Low average load, bursty → message latency is critical

#### Introduction and motivation – Integrated photonics (1)

Optical communication technology can now be integrated in CMOS process



#### Pros:

- Fast propagation (16 ps/mm)
  - 10x less latency compared to electronics (e.g. 22nm [1])
  - E.g. Couple of cycles @3 GHz to cross a 2cm chip corner to corner
- Compatible with CMOS fabrication
- High-bandwidth: 10-40 GHz frequency and WDM (order of 1 Tbps)
- End-to-end: energy consumption almost insensitive to distance

#### • Cons:

- End-to-end ... no store-and-forward → Throw away a lot of knowhow
- Active components (lasers, photodetectors) have some integration problems
  - Can have or induce significant static power consumption

#### Introduction and motivation – Integrated photonics (2)
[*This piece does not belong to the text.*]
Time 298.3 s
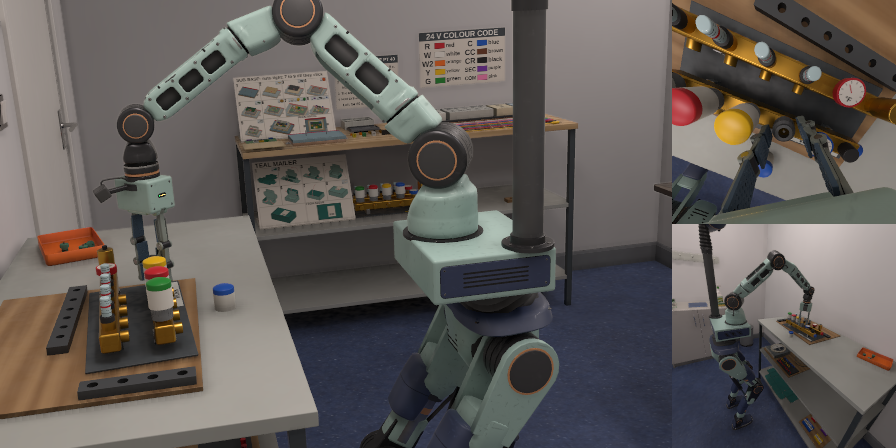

- Integrated photonics is still in its infancy in serving computer systems <u>local</u> requirements
  - Traffic close to cores is very different from the aggregated traffic at wider scale (e.g. blade/rack/datacenter)
- Layered design is not yet consolidated enough
  - Application-, architecture-, network-level requirements and choices are not orthogonal to optical design choices
    - Like: topology, access schemes, resource provisioning, DWDM, technological choices
    - Interactions can induce very different performance/consumption in the optical network
- Need for an integrated multi-layer approach
  - Effective designs
  - Exploration and consolidation of best practices



- Introduction
- Ring-based optical interconnection tradeoffs
- Fast path-setup for switched optical networks
- Software restructuring for matching ONoC features
- Conclusions





#### Ring-based ONoC tradeoffs

- Hybrid Electronic-Optical on-chip networks or <u>all-optical</u>
  - Optical network based on ring logical topology
  - Simplicity of ring topology can be a good reference design point
- We analyze the relationships between optical resource provisioning (waveguides) and core number, versus:
  - Traffic quote offloaded to the optical network
    - (One ring) Only read-requests, invalidations and invalidation acks
    - (Multiple rings) All traffic
  - MWSR, MWMR access schemes

Considering performance and power metrics



#### Simulation Environment and Methodology

- Gem5 simulator in Full-System mode (Linux 2.6.27 booted in gem5), 8/16/32/64 core running Parsec 2.1 multi-threaded benchmark suite
  - Multi-threaded applications → We forced <u>core affinity</u> on the application execution to avoid non determinism due to OS scheduling

#### **Architectural parameters**

| Cores        | 8/16/32 cores (64 bit), 4 GHz                                                                                                  |  |
|--------------|--------------------------------------------------------------------------------------------------------------------------------|--|
| L1 caches    | 16 kB (I) + 16 kB (D), 2-way, 1 cycle hit time                                                                                 |  |
| L2 cache     | 16 MB, 8-way, shared and distributed 8/16/32 banks, 3/12 cycles tag/tag+data                                                   |  |
| Directory    | MOESI protocol, 8/16/32 slices, 3 cycles                                                                                       |  |
| ENoC         | 2D-Mesh/Torus, 4 GHz, 4/5 cycles/hop, 32 nm, 1 V, 64/128 bit/flit                                                              |  |
| Optical Ring | 3D-stacked, 1-9 parallel waveguides, 30 mm length, 8/16/32 I/O ports, 10 GHz, 64/70 (16 and 32) wavelengths, 460 ps full round |  |
| Main memory  | 4 GB, 300 cycles                                                                                                               |  |

#### Results: multiple rings and all traffic

- No electrical NoC : searching for good design points
  - From low bandwidth up to 8/9 64-wavelength rings



[Grani, Bartolini, "Design Options for Optical Ring Interconnect in Future Client Devices", ACM JETC, 2014]

### Results: energy

- Sensitivity to the number of photonics rings for MWMR and MWSR
  - Ring number increase → Overall NoC optical power increase, MRR increase, IL increase (crossing, splitting, ...), increased laser power
  - But some topology assumptions can make the difference ...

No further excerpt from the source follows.